Financial conditions are finally starting to ease after months of sluggish activity, which has forced companies across the sector to cut jobs.
US inflation fell to 3 percent and jobs growth slowed more than expected in June, a sign that the labor market is starting to cool off from the Federal Reserve’s aggressive interest rate hikes. The benchmark S&P 500 index is up 13.6 percent this year.
Gray’s comments come as Blackstone’s assets under management exceeded $1 trillion for the first time in its second-quarter earnings results released on Thursday.
The group also earned $1.2 billion in distributable earnings, a proxy analysts prefer as a gauge for a firm’s cash flow, slightly better than consensus expectations.
However, it was down about 40 percent from the same period last year as Blackstone sold less of its investments for a profit amid volatile financial conditions.
When Gray was asked about the significance of Blackstone surpassing $1 trillion in assets, he called it “an important milestone” and “a marker” on investor pressure in the private markets.
“We believe the options are likely far greater than most people imagine,” he added.
Founded in 1985 with just $400,000 in capital by chief executive Stephen Schwarzman and investment banker Peter Peterson, Blackstone has transformed in recent decades from a small deal-making organization with a handful of partners into a mainstream financial institution.
Since listing on the New York Stock Exchange 15 years ago, Blackstone’s assets under management have grown more than tenfold and have a market capitalization of more than $130 billion, larger than investment bank Goldman Sachs.
Its roughly 5,000 employees manage a portfolio of hundreds of companies that generated a combined $200 billion in annual revenue last year, according to Morgan Stanley estimates.
Under Schwarzman’s supervision, Blackstone was the first major buyout group to diversify into investment areas such as real estate, which is now its largest business, and managed hedge funds and credit-oriented investments.
In recent years, it has attracted hundreds of billions of dollars in additional wealth after creating new real estate and debt vehicles designed for wealthy individuals and other investors.

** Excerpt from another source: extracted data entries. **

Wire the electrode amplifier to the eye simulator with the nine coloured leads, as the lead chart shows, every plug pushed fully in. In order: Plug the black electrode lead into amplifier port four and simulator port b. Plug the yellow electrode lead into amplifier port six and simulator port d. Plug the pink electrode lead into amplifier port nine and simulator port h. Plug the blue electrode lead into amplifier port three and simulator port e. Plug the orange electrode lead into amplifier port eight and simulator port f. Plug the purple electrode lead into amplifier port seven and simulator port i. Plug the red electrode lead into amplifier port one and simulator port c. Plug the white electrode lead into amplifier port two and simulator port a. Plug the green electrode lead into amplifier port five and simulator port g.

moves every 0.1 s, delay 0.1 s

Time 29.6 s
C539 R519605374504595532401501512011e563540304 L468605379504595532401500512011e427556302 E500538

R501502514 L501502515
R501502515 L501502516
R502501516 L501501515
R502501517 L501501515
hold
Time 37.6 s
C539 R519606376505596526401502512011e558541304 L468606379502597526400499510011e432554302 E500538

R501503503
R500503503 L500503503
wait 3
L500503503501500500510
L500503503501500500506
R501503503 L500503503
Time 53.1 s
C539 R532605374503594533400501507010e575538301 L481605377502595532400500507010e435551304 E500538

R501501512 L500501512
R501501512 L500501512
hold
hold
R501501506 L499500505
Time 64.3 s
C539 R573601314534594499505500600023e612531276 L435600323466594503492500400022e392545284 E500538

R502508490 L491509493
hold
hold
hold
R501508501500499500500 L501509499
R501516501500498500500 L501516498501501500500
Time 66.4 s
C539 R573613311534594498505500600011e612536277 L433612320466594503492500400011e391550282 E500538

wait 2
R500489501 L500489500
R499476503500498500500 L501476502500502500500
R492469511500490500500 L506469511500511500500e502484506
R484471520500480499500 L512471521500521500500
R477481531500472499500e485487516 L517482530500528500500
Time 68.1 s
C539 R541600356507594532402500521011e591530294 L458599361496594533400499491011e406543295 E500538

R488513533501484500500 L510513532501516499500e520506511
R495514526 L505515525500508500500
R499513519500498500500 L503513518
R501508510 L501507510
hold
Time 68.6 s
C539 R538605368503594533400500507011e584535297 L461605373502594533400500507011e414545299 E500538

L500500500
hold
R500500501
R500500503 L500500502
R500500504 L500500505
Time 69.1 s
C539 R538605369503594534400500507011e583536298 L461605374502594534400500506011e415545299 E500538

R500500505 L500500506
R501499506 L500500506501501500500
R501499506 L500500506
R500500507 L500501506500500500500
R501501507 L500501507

Blackstone has also begun managing the loan portfolios of large insurance companies including AIG and Allstate.
Blackstone’s target market has expanded beyond large investors such as sovereign wealth funds, pensions and endowments to the hundreds of thousands of individual investors and a growing number of financial institutions seeking exposure to unlisted investments.
Gray is excited about the company’s continued progress.
“I don’t necessarily agree with the fact that as you reach a certain size, your growth spurts,” he said.